By contacting with water, which may optionally contain Bronsted acid or preferably Bronsted base, the carboxylic acid anhydride groups present in the copolymer can be partially or completely hydrolyzed.

After contacting with water, which optionally Bronsted acid or, preferably, can include Bronsted-base, can be preferably allowed to react to 100 ⁰ C, at temperatures ranging from 20 to 120 ⁰ C _1, and for a period of 10 minutes to 48 hours. In one embodiment of the present invention, sets of water, wherein the water or, preferably, may contain Bronsted acid Bronsted base, at 50 to 100 ⁰ C before and are added by a feed method, if appropriate, at 50 to 120 ⁰ C heated copolymer to.

In a further embodiment of the present invention, copolymer at 50 to 120 ⁰ C before and are added by a feed method, the optionally up to 100 ° C was heated to 50 water, the water may still contain Bronsted acid or preferably Bronsted base.

In one embodiment of the present invention, a mixture of water, wherein the water may still contain Bronsted acid or preferably Bronsted base and nonionic surfactant, at 50 to 100 ⁰ C before and gives in the manner of a feed optionally to 50 bis 120 ⁰ C heated copolymer too. Suitable nonionic surfactants are, for example, multiply, preferably 3 to 30 times, alkoxylated C ₁₂ -C ₃₀ alkanols. In another embodiment, copolymer at 50 to 120 ⁰ C before and are added by a feed method, the optionally 50 to 100 ⁰ C heated mixture to water, said water still contain Bronsted acid or preferably Bronsted base and nonionic surfactant As a non-ionic surfactant is, for example, several times, preferably 3 to 30-fold aikoxyliertes Ci ₂ -C ₃₀ alkanol in question.

The copolymers described above are usually in the form of aqueous dispersions or aqueous solutions or in bulk. Aqueous dispersions and solutions of copolymers described above are also the subject of the present invention. From novel aqueous dispersions and solutions, copolymers according to the invention can be isolated by methods known per se to those skilled in the art, for example by evaporation of water or by spray-drying.
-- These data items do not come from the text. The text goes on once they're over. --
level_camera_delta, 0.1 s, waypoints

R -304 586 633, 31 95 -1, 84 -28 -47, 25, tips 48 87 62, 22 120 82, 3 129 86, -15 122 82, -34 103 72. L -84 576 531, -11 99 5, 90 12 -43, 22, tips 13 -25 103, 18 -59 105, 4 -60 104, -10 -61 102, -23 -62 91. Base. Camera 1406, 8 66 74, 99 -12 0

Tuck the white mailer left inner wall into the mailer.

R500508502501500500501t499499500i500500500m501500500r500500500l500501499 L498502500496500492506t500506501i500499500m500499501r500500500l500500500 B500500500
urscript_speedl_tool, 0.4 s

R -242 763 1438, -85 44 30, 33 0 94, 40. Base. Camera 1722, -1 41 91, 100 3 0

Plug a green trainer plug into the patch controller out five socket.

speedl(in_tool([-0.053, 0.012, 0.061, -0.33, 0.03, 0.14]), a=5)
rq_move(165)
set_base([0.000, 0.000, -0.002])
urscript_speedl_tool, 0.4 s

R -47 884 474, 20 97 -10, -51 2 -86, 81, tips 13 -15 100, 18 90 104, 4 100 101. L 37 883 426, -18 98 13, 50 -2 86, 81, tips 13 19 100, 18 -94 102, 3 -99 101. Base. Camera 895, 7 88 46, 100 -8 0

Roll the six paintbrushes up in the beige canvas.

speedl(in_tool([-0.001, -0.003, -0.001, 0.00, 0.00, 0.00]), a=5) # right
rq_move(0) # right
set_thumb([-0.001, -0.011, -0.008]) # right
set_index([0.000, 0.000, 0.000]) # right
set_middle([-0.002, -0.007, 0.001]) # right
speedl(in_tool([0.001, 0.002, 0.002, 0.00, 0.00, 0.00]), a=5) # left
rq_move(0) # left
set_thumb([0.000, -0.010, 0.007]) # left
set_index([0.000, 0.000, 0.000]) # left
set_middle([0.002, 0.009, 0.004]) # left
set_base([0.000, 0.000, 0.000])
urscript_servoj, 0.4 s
Shampoos and hair products

The shampoos according to the invention containing copolymer a), optionally mixed with oligomer b), have washing activity without the addition of further surfactants.

In a preferred embodiment of the invention, the shampoos and hair care compositions according to the invention in addition to copolymer a), which is optionally mixed with oligomer b), further contain at least one oil and / or fat phase.

In a preferred embodiment of the invention, the shampoos and hair care compositions according to the invention in addition to copolymer a), which is optionally mixed with oligomer b), further comprise at least one surfactant.

In a preferred embodiment of the invention, the shampoos and hair care compositions according to the invention in addition to copolymer a), which is optionally mixed with oligomer b), further contain at least one oil and / or fat phase and a surfactant.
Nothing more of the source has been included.